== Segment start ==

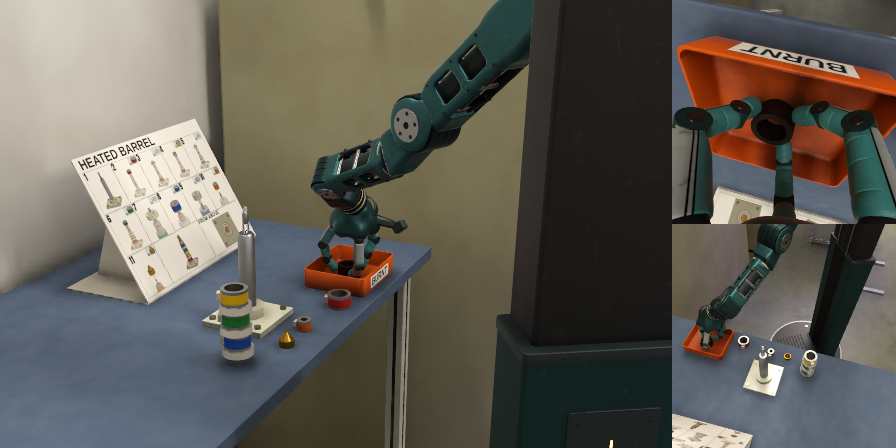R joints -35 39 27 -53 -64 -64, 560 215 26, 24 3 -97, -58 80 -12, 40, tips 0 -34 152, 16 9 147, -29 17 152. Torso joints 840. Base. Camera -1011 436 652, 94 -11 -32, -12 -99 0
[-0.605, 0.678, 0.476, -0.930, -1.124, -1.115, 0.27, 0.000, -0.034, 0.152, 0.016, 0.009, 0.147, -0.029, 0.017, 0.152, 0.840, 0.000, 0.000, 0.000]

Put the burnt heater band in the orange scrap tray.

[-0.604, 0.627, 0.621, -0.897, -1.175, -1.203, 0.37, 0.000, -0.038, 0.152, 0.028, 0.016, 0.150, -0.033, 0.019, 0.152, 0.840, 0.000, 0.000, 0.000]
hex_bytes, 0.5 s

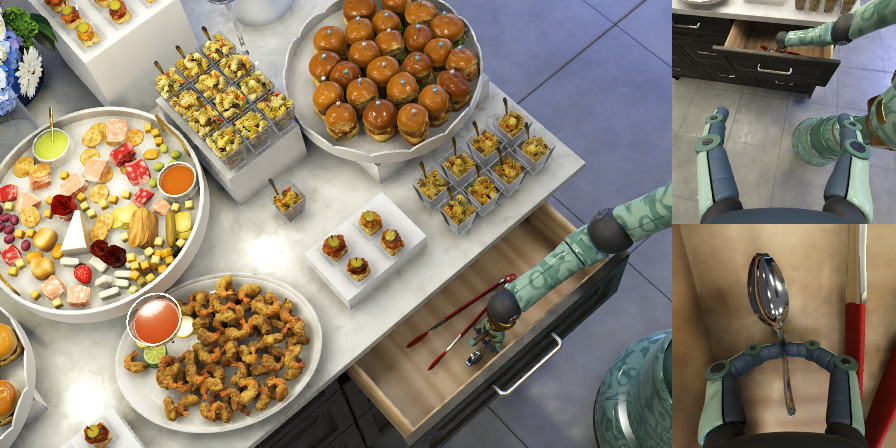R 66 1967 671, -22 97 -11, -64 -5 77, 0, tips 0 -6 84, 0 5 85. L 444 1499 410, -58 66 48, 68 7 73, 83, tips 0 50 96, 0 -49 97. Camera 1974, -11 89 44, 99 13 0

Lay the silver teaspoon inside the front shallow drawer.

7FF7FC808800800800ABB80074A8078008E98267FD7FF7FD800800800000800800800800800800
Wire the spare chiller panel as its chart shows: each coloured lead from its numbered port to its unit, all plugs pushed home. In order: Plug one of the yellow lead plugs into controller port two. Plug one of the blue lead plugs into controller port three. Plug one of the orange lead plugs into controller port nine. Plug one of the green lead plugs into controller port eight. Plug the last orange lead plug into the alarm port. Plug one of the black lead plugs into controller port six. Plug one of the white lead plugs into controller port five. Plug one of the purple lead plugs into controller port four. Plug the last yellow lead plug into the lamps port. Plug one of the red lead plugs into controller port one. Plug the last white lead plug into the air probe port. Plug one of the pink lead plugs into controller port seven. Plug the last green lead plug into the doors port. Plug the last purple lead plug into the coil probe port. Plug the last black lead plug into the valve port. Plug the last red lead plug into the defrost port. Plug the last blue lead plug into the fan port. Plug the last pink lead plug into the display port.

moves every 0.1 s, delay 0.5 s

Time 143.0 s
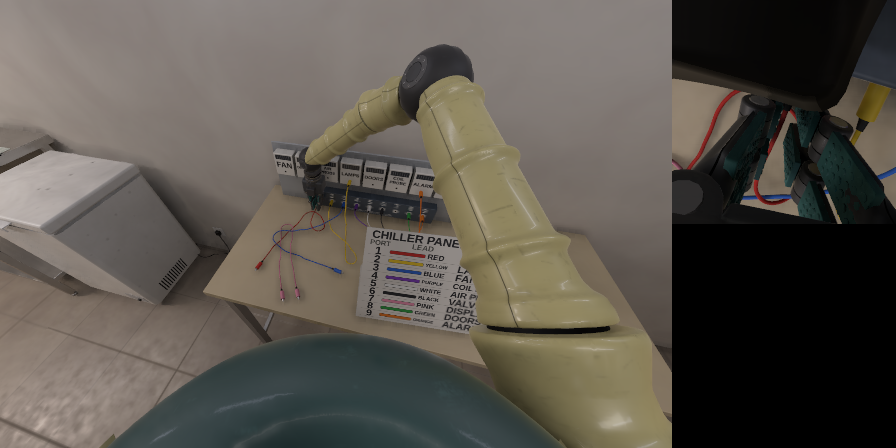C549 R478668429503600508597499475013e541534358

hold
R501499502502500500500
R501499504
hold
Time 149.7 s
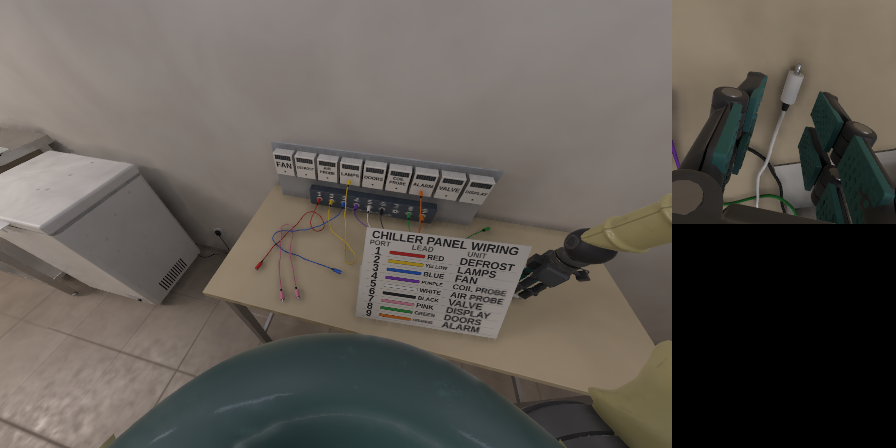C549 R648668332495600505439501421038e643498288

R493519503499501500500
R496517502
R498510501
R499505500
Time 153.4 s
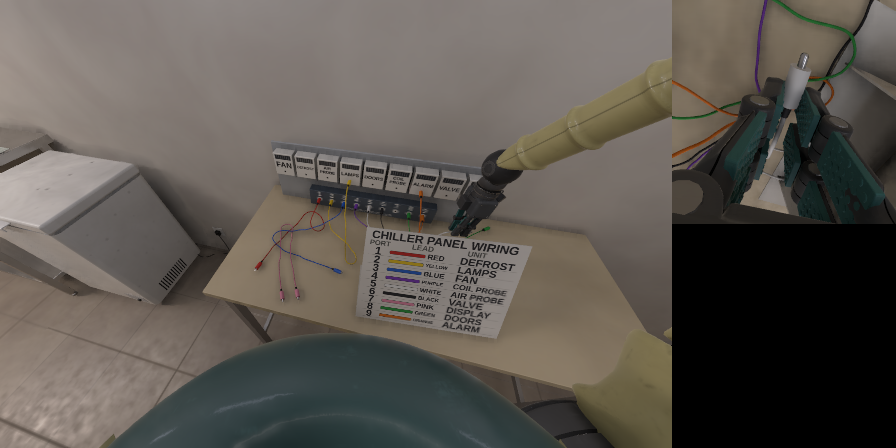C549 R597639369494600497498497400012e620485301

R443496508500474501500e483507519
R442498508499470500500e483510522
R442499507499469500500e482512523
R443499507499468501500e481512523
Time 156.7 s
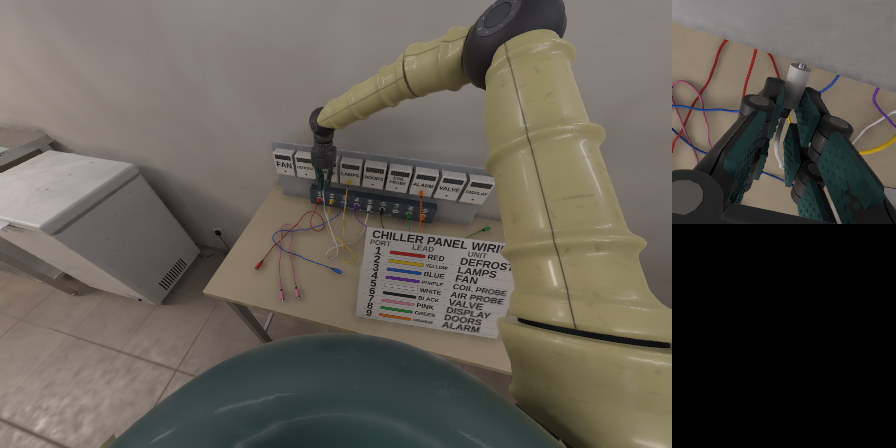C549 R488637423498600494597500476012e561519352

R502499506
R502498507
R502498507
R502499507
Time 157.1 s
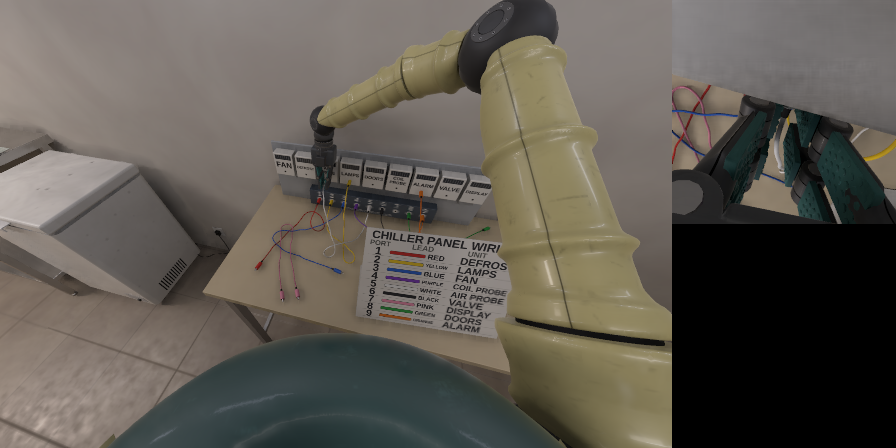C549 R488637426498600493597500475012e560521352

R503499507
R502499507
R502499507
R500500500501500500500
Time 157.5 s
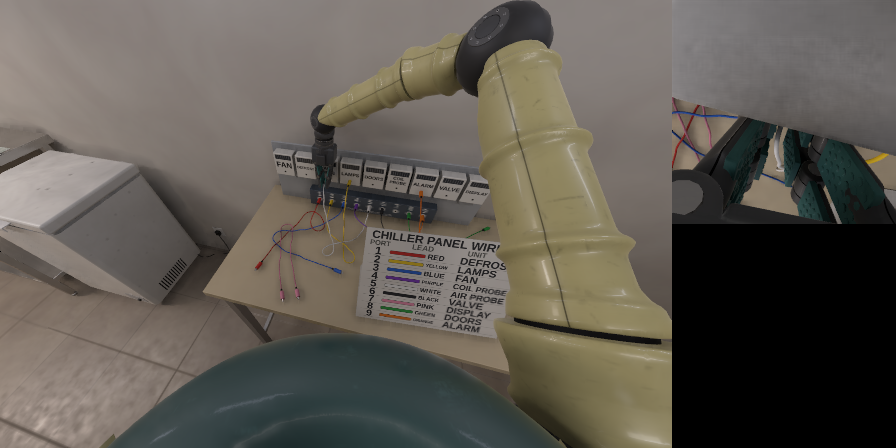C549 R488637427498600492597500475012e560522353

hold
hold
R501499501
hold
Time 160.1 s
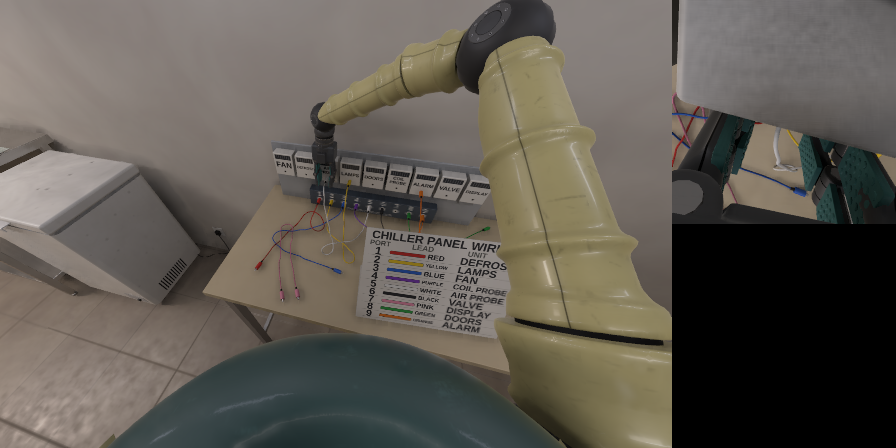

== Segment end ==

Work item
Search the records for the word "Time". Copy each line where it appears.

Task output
Time 143.0 s
Time 149.7 s
Time 153.4 s
Time 156.7 s
Time 157.1 s
Time 157.5 s
Time 160.1 s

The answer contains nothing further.